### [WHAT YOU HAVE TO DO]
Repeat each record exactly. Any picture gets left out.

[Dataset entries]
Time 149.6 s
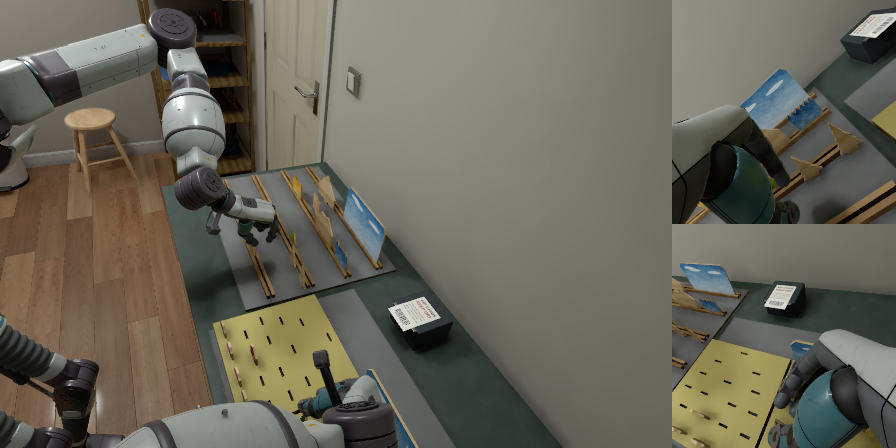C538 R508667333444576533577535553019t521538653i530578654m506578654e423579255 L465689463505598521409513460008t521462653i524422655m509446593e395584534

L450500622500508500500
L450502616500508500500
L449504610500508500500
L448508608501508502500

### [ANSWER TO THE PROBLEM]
Time 149.6 s
C538 R508667333444576533577535553019t521538653i530578654m506578654e423579255 L465689463505598521409513460008t521462653i524422655m509446593e395584534

L450500622500508500500
L450502616500508500500
L449504610500508500500
L448508608501508502500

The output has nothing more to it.